Solía tocar el piano. Digo solía porque vendí mi viejo piano vertical Yamaha para poderme costear el carné de conducir y llevar a mis hijos al cole en mi nuevo hogar. Sí, por ellos se hacen sacrificios enormes. Aunque, cabe decir, que mi antiguo piano estaba para sostener fotografías y acumular polvo. Ahora odio tocar el piano. Pero ya basta de hablar de mí, parece que me esté mirando el ombligo todo el rato.
Lo que hoy os quería decir es que cuando, de pequeña, iba al conservatorio y una partitura se me atascaba y no había manera de avanzar en su ejecución, me aconsejaban una cosa: dejarla aparcada por un tiempo. Porque el insistir e insistir no hace sino bloquear más la mente y no dejar que respire el problema. Acabamos viendo los pocos compases que alcanza nuestra vista y no acertamos a las teclas, ni al ritmo, ni a la melodía.

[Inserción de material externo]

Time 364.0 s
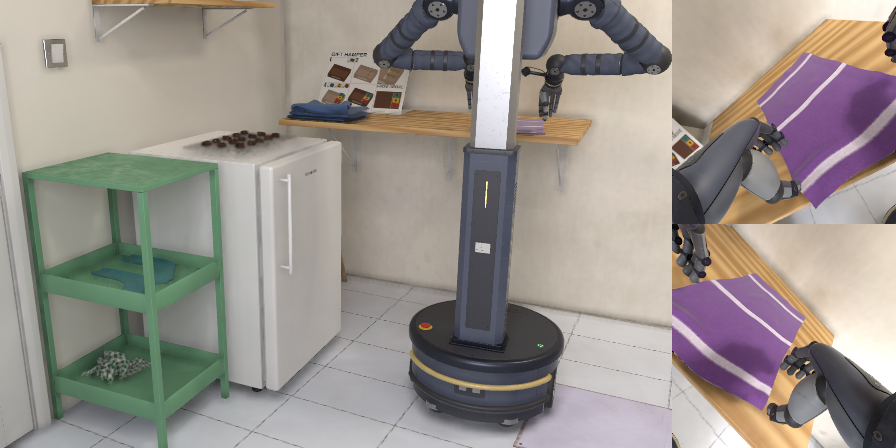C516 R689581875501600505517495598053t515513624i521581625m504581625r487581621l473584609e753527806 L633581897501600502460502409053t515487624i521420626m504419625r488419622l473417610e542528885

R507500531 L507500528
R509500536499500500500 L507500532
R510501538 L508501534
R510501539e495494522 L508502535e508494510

En la novela me está pasando lo mismo, así que voy a dejar de lado el capítulo que tanto me está dando quebraderos de cabeza para cogerlo más adelante y verlo desde una perspectiva más aireada. Lógicamente esto no se puede aplicar a todos los problemas. Los problemas con los hijos son una muestra. No los puedes aparcar porque cuando los retomas el problema se ha agrandado. ¿qué hacer en esos casos? Paciencia, constancia y amor, mucho amor.
Sin embargo no todos los problemas son tan graves, al menos no como nos parecen vistos desde la lupa de una mente bloqueada. A veces es bueno alejarse, ver las cosas con objetividad, en frío y ¡ZAS! de golpe aparece la solución, tan sencilla, tan asequible que nos parece imposible no haberla visto antes.
Si necesitas resolver un problema que no tiene solución, te equivocas, no hay problemas imposibles, sino soluciones poco imaginativas. Si lo necesitas, UN KIT KAT. Mañana será otro día.